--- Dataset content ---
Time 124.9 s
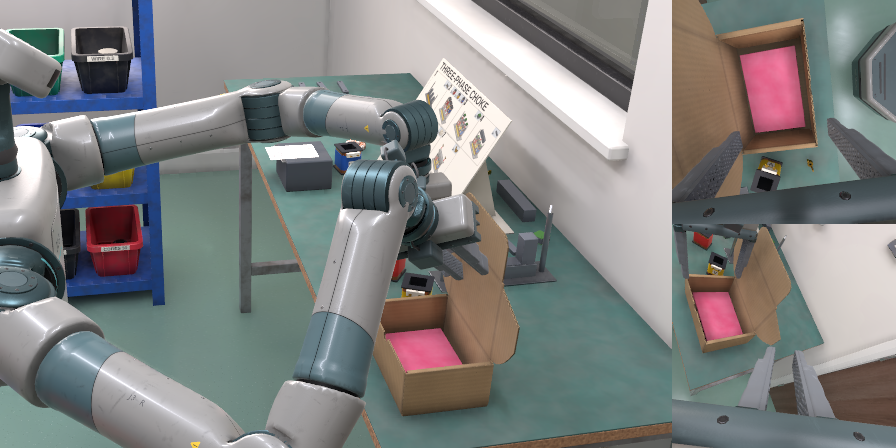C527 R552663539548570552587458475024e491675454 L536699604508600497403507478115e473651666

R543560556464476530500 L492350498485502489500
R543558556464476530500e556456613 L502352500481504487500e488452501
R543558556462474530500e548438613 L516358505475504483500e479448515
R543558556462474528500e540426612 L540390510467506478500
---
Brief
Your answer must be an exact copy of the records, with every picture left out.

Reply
Time 124.9 s
C527 R552663539548570552587458475024e491675454 L536699604508600497403507478115e473651666

R543560556464476530500 L492350498485502489500
R543558556464476530500e556456613 L502352500481504487500e488452501
R543558556462474530500e548438613 L516358505475504483500e479448515
R543558556462474528500e540426612 L540390510467506478500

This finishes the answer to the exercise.